On Tue, May 6, 2008 at 11:25 PM, Roger Oberholtzer <roger@opq.se> wrote:
>
>  On Tue, 2008-05-06 at 17:40 +0200, Pierre Joye wrote:
>  > On Tue, May 6, 2008 at 5:29 PM, Roger Oberholtzer <roger@opq.se> wrote:
>  >
>  > >  So you agree. Granted, the coding here is perhaps not what should be
>  > >  done. But it does demonstrate a red image with red set to be the
>  > >  transparent color - that will not have a transparent background. This
>  > >  code is obviously incorrect in execution, if not in intention.
>  >
>  > Either I'm getting bad at explaining things or you focus way too much
>  > on the RGB values instead of the main ideas behind palette images:
>  > Indexed colors :)
>
>  Perhaps the problem is my description. I too am focused on indexes. If
>  indexes were not used, my original problem would not have occurred.
>
>
>  > >  > >  Read in a file that already contains red and has that as the background
>  > >  > >  color, and do this:
>  > >  > >
>  > >  > >  # read file
>  > >  > >  red = gdImageColorAllocate(im, 255,0,0);
>  > >  > >  gdImageColorTransparent(im, red);
>  > >  > >  # save file
>  > >  > >
>  > >  > >  The background will no longer be transparent. Even it it was when you
>  > >  > >  read the file.
>  > >  >
>  > >  > Please provide a file showing this case.
>  > >
>  > >  I will re-break my program and provide you with one. This is more what I
>  > >  was doing at the beginning of all my problems.  I would make a new image
>  > >  and define a transparent color as the first color, and save it to a
>  > >  file. I would then read in the file and once again define (Allocate) the
>  > >  same RGB values as a color and make it the transparent color - just as I
>  > >  had done when I first made the image. At which time, my transparency
>  > >  vanished.
>  >
>  > Again (sigh), RGB values in palette images are completely irrelevant,
>  > GD uses the indexes. But yes, a sample code will help me to help you
>
>  In GD, if I Allocate the same color multiple times using the same RGB
>  values, I would obtain more than one index for the same color. And I
>  could use any of those indexes interchangeably to draw the color to
>  which the indexes refer.

That's not how it works. It only takes care of the indexes, not the values.

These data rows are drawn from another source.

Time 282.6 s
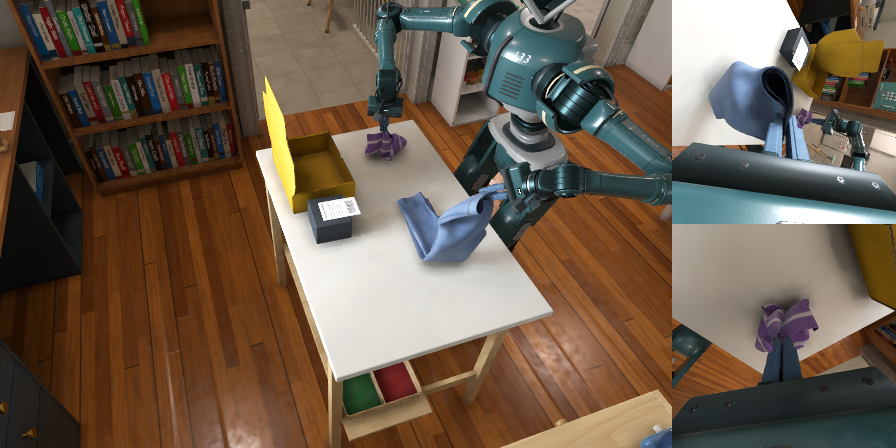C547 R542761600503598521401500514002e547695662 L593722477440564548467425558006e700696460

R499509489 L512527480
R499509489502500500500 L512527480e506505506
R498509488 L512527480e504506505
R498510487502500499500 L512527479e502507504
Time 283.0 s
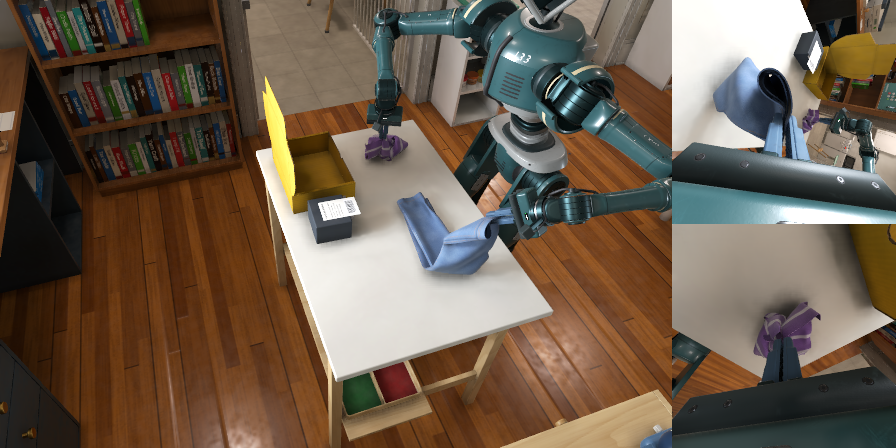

> Visibly these colors will look the same, even
>  though they are using different indexes into the color map. But only one
>  index can be defined to be transparent. If you are unlucky and Allocate
>  and use the colors and define the transparent color in a specific
>  sequence - there will be no transparency. BECAUSE of the use of indexes.

And that's not going to change. It is how it works in PNG and GIF
formats too. If you like to allocate a color and be sure that you do
not allocate the same color twice, use one of these functions:
 gdImageColorResolve or gdImageColorClosest (and their alpha equivalent).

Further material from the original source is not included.